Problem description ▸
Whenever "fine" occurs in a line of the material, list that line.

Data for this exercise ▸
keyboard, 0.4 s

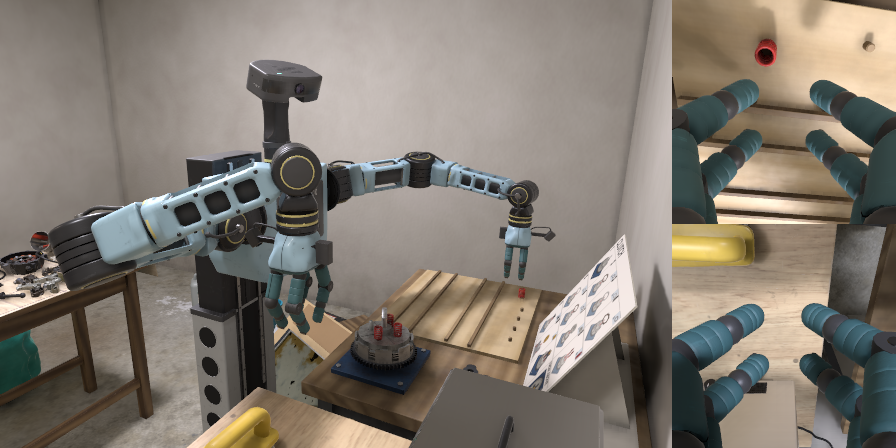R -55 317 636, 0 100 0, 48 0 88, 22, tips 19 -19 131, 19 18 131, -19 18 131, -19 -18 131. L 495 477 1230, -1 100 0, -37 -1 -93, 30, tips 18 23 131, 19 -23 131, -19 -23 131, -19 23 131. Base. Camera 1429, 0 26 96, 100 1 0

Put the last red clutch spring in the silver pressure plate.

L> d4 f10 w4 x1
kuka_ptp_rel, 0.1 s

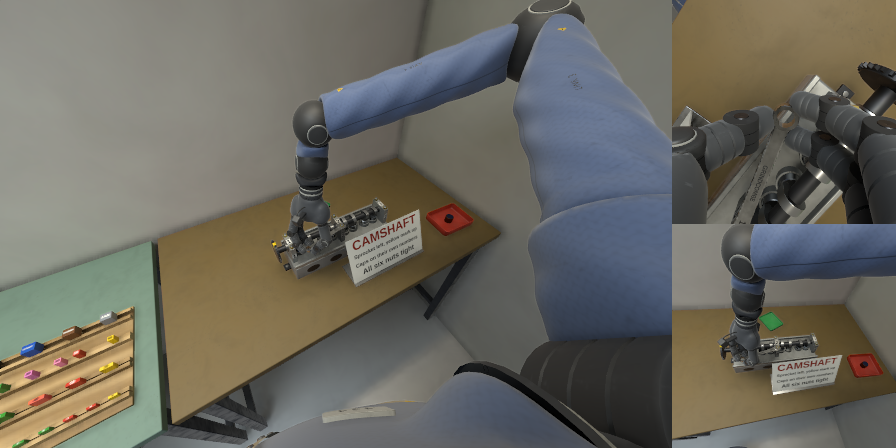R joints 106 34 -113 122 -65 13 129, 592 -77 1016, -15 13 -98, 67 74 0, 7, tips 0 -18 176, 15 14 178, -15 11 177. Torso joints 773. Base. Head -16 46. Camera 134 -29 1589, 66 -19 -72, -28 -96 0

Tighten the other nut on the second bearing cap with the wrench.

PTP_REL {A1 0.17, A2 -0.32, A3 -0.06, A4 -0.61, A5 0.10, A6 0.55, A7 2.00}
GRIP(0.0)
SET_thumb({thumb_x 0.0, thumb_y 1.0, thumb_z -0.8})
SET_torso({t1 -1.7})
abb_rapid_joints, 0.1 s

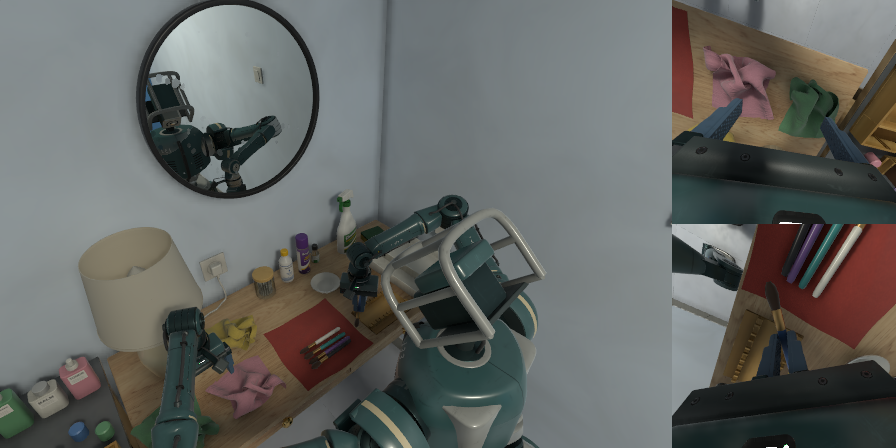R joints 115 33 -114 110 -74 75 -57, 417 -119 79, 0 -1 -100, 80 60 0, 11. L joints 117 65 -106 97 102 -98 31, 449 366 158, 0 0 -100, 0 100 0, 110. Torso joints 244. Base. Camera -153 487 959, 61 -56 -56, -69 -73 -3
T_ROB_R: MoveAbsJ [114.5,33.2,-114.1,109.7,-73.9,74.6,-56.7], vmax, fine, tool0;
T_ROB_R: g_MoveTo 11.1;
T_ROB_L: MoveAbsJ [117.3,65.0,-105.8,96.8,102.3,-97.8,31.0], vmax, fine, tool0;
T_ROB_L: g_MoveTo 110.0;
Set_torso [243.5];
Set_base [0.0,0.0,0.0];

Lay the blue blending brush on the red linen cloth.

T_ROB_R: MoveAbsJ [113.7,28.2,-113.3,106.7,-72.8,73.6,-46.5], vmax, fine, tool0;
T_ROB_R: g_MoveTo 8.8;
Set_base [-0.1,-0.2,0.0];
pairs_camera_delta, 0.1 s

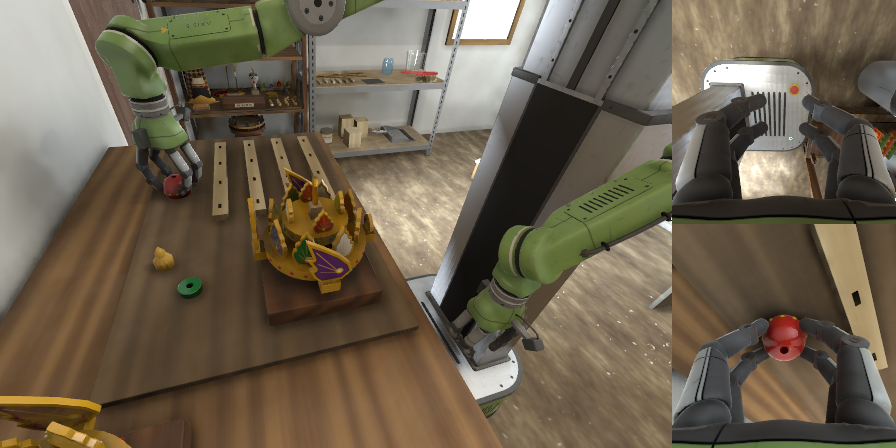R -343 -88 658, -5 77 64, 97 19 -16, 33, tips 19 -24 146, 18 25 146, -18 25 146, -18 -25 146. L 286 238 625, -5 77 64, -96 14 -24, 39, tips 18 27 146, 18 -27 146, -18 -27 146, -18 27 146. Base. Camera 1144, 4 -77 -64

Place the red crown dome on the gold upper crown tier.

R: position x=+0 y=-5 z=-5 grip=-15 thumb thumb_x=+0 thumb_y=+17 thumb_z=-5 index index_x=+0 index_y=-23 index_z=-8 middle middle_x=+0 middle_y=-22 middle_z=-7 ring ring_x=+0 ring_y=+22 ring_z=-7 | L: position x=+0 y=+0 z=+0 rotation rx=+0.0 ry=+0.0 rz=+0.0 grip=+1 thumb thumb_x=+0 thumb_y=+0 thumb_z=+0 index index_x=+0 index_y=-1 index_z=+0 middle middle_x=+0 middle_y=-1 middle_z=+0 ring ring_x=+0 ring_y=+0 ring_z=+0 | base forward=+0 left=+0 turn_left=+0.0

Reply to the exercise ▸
T_ROB_R: MoveAbsJ [114.5,33.2,-114.1,109.7,-73.9,74.6,-56.7], vmax, fine, tool0;
T_ROB_L: MoveAbsJ [117.3,65.0,-105.8,96.8,102.3,-97.8,31.0], vmax, fine, tool0;
T_ROB_R: MoveAbsJ [113.7,28.2,-113.3,106.7,-72.8,73.6,-46.5], vmax, fine, tool0;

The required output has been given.